In artificial intelligence, the iterated prisoner’s dilemma game is a spinoff of the prisoner’s dilemma from game theory. There are many variations of the original version, so for consistency’s sake we’ll discuss this one.
You are an agent of a mafia who has just successfully stolen ten bars of gold from a bank with your partner-in-crime. To determine your rewards, your twisted mafia overlord sits you both down in front of the gold and instructs you to either give two bars to your companion, or to take one for yourself. The twist? He places a screen between the two of you, so neither of you knows what the other will do.
What’s an agent to do? Two bars are better than one, but one bar is better than none. Do you trust that your partner is benevolent and will give you gold, or do you ensure that you get something by taking a bar?
We won’t go too much further into this, except to note that the best outcome for each agent occurs when they take 1 and their partner gives them 2. Since both agents know this, each will theoretically attempt to improve his own situation by taking gold for himself. In game theory, this is known as a Nash equilibrium. 
The iterated prisoner’s dilemma game requires two prisoner’s dilemma agents to continuously face each other in a set number of rounds. On each round, an agent can either take one gold bar from an infinite store in the middle (selfishly), or give two bars to his opposing agent (benevolently). Agents have memory, so if one side acts selfishly, his opponent is likely to retaliate with selfishness later on.
In college, I took a class where we were tasked with creating a bot that competed with each of the other bots in the class in an iterated prisoner’s dilemma tournament. Importantly, each bot’s goal was to gain the most gold among all the rounds it played, and not to beat as many opponents as possible.
What is the difference between these two goals? It wasn’t clear to me until I sat down to discuss winning strategies with some friends.
The well-known solution was a ridiculously simple bot that does whatever its opponent did the previous round, starting by giving. This is known as the tit-for-tat bot, and it is famous in psychology/political science circles for beating every other bot in two international tournaments around 1980.  For the most part, my classmates schemed to beat it.
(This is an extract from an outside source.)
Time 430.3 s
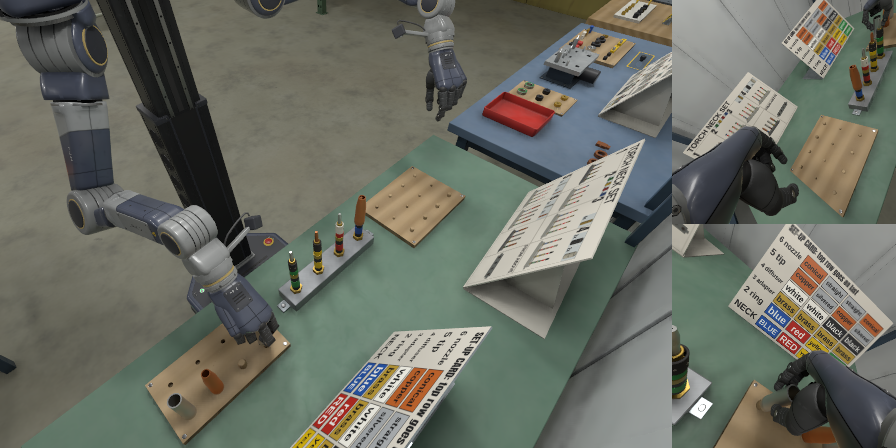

More than one friend confided in me that their strategy was to build an agent that was guaranteed to outscore a tit-for-tat bot in any round. To do this, the agents would be more nefarious than tit-for-tat. They would take gold at random, and certainly on the last round with any opponent. Thus, they were guaranteed a higher average score than their opponent across the rounds between the pair.
It seemed sound. If you were guaranteed to score higher on every round against a provably great bot, surely you would perform better than that bot in the tournament. I sketched out what this looked like.
And then I realized I was missing 90% of the picture.
Because each bot played every other bot, the nefarious bots wound up hurting themselves more than they did anyone else. They would perform well locally, against a single tit-for-tat bot. But in the greater environment of the tournament, where all agents retaliated against their opponents for selfish behaviour, taking was extremely costly. Taking begets taking, which risks sending a pair of agents into a downward spiral of mistrusting each other and taking for the rest of their rounds. This results in significantly lower profits for both agents.
Meanwhile, the success of each tit-for-tat bot increased when the total number of tit-for-tat bots (or similarly generous agents) in the tournament increased. It was a win-win situation every time a tit-for-tat bot encountered another such bot, because both agents would give to their opponent indefinitely. The most optimal agents were also the generous ones, who won’t take unless they’re given a reason to take. As expected, tit-for-tat bots did extremely well in the tournament.
“You can lose some battles, and still win the war.”
For several weeks afterwards, I couldn’t get this idea out of my head. The iterated prisoner’s dilemma tournament illustrated an interesting perspective on life itself. While acting antagonistically may let you take the upper hand on isolated situations or relationships, acting benevolently lets you take the upper hand in the greater system. I thought about traits like generosity, cooperation, and humility, which can sometimes feel like losing to an undeserving opponent. Perhaps, in actuality, they’re win-win situations.
 To elaborate: each agent knows that his own most optimal move is to take gold, and he knows that his opponent’s most optimal move is to take gold. He thus assumes that his opponent will take gold, leaving him with no option but to take as well.
 Dr. Robert Axelrod’s famous paper, The Evolution of Cooperation. Dr. Axelrod was the one who ran the original iterated prisoner’s dilemma tournaments.